De Roincé (2016) souligne que « l’évaluation statistique et l’enquête de terrain font apparaître un niveau de protection qui se dégrade selon un gradient de contexte qui part des alpages du nord des Alpes jusqu’aux zones intermédiaires du sud des Alpes. [Elle] met en évidence que les moyens de protection sont plus efficaces au sein des milieux d'alpages qu'au sein des milieux intermédiaires. Ainsi le diagnostic désigne une protection plus efficace pour les éleveurs montagnards transhumants qui font pâturer leurs troupeaux sur des estives faciles d’accès et en milieu ouvert que pour les éleveurs sédentaires préalpins ou méditerranéens ». Pour l’auteur de ce rapport, « la situation est amenée à évoluer. Cela est attendu à la fois dans les nouveaux contextes pastoraux, mais aussi au sein des zones historiques de présence du loup. Au cours de l’enquête, les éleveurs ont d’ailleurs indiqué [des] sources d’évolution : i) Modification de la gestion des forêts et des estives vers la fermeture des milieux, ii) Rapprochement progressif du loup autour de l'Homme et de ses habitations : migration des loups des alpages vers les vallées, habituation du loup aux moyens de protection et leur contournement ».

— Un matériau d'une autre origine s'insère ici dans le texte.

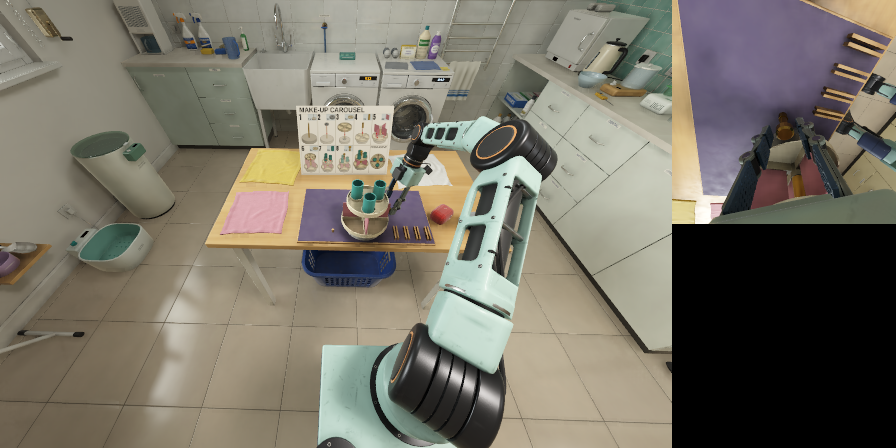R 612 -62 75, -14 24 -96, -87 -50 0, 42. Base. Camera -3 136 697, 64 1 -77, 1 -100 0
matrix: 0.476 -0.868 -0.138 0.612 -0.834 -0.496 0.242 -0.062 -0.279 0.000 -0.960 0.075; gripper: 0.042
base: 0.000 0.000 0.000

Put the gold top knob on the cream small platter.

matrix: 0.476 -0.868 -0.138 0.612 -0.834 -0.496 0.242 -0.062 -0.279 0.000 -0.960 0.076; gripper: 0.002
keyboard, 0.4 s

Face à des loups qui, en France, ont « désappris » la crainte des humains - contrairement à l’Italie, où des chercheurs estiment que 200 à 300 loups sont illégalement abattus chaque année (Hindrikson et al., 2016 ; Galaverni et al., 2015) – les moyens de protection (clôtures sécurisées, chiens, humains non armés) ne peuvent être considérés que comme une succession d’obstacles même accumulés ,pour une espèce par ailleurs connue pour être à la fois intelligente, très adaptable et opportuniste (Mech et Peterson, 2003 ; Lescureux et Linnell, 2010). C’est probablement la raison de la constante progression du nombre de victimes d’élevage en France (plus de 10 000 par an actuellement), qui croit linéairement depuis 2008 en dépit d’une politique et de moyens financiers très conséquents alloués à la protection des troupeaux (Meuret et al., 2017a).